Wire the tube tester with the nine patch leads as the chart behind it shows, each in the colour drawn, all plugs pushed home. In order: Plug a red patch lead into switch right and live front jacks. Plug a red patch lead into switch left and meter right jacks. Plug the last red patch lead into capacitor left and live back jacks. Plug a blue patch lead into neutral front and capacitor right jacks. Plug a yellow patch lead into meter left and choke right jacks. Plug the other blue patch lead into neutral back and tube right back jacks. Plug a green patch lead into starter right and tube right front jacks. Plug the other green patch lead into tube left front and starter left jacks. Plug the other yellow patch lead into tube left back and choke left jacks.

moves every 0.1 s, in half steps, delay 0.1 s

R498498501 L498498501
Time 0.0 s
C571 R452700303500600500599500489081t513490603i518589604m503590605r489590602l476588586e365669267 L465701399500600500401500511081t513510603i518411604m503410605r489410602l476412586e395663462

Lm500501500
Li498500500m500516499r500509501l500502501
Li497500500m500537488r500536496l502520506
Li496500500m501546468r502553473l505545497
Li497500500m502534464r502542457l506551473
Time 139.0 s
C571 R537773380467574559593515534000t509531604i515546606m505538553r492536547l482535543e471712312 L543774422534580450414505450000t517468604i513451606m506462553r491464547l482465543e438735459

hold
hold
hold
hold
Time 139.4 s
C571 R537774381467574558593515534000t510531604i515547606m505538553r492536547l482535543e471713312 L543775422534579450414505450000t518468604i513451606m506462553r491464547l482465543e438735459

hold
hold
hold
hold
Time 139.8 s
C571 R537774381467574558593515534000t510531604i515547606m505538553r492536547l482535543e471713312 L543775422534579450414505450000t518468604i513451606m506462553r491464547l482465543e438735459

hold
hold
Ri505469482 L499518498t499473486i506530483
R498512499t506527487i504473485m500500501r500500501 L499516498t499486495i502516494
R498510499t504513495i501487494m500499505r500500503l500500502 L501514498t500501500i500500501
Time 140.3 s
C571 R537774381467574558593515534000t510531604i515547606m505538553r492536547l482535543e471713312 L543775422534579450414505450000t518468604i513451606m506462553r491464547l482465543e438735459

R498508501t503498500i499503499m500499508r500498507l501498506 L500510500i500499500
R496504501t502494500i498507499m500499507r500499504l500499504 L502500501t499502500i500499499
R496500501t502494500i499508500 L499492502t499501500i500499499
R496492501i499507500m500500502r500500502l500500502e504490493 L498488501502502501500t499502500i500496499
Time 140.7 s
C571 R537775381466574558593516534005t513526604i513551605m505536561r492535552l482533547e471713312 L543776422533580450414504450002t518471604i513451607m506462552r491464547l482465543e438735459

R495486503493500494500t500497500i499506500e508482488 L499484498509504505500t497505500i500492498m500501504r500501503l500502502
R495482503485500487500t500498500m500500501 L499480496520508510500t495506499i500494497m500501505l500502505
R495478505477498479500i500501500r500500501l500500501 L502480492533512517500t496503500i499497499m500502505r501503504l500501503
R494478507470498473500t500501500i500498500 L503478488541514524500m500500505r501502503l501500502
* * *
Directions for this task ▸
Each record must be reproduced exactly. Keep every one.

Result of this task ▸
Wire the tube tester with the nine patch leads as the chart behind it shows, each in the colour drawn, all plugs pushed home. In order: Plug a red patch lead into switch right and live front jacks. Plug a red patch lead into switch left and meter right jacks. Plug the last red patch lead into capacitor left and live back jacks. Plug a blue patch lead into neutral front and capacitor right jacks. Plug a yellow patch lead into meter left and choke right jacks. Plug the other blue patch lead into neutral back and tube right back jacks. Plug a green patch lead into starter right and tube right front jacks. Plug the other green patch lead into tube left front and starter left jacks. Plug the other yellow patch lead into tube left back and choke left jacks.

moves every 0.1 s, in half steps, delay 0.1 s

R498498501 L498498501
Time 0.0 s
C571 R452700303500600500599500489081t513490603i518589604m503590605r489590602l476588586e365669267 L465701399500600500401500511081t513510603i518411604m503410605r489410602l476412586e395663462

Lm500501500
Li498500500m500516499r500509501l500502501
Li497500500m500537488r500536496l502520506
Li496500500m501546468r502553473l505545497
Li497500500m502534464r502542457l506551473
Time 139.0 s
C571 R537773380467574559593515534000t509531604i515546606m505538553r492536547l482535543e471712312 L543774422534580450414505450000t517468604i513451606m506462553r491464547l482465543e438735459

hold
hold
hold
hold
Time 139.4 s
C571 R537774381467574558593515534000t510531604i515547606m505538553r492536547l482535543e471713312 L543775422534579450414505450000t518468604i513451606m506462553r491464547l482465543e438735459

hold
hold
hold
hold
Time 139.8 s
C571 R537774381467574558593515534000t510531604i515547606m505538553r492536547l482535543e471713312 L543775422534579450414505450000t518468604i513451606m506462553r491464547l482465543e438735459

hold
hold
Ri505469482 L499518498t499473486i506530483
R498512499t506527487i504473485m500500501r500500501 L499516498t499486495i502516494
R498510499t504513495i501487494m500499505r500500503l500500502 L501514498t500501500i500500501
Time 140.3 s
C571 R537774381467574558593515534000t510531604i515547606m505538553r492536547l482535543e471713312 L543775422534579450414505450000t518468604i513451606m506462553r491464547l482465543e438735459

R498508501t503498500i499503499m500499508r500498507l501498506 L500510500i500499500
R496504501t502494500i498507499m500499507r500499504l500499504 L502500501t499502500i500499499
R496500501t502494500i499508500 L499492502t499501500i500499499
R496492501i499507500m500500502r500500502l500500502e504490493 L498488501502502501500t499502500i500496499
Time 140.7 s
C571 R537775381466574558593516534005t513526604i513551605m505536561r492535552l482533547e471713312 L543776422533580450414504450002t518471604i513451607m506462552r491464547l482465543e438735459

R495486503493500494500t500497500i499506500e508482488 L499484498509504505500t497505500i500492498m500501504r500501503l500502502
R495482503485500487500t500498500m500500501 L499480496520508510500t495506499i500494497m500501505l500502505
R495478505477498479500i500501500r500500501l500500501 L502480492533512517500t496503500i499497499m500502505r501503504l500501503
R494478507470498473500t500501500i500498500 L503478488541514524500m500500505r501502503l501500502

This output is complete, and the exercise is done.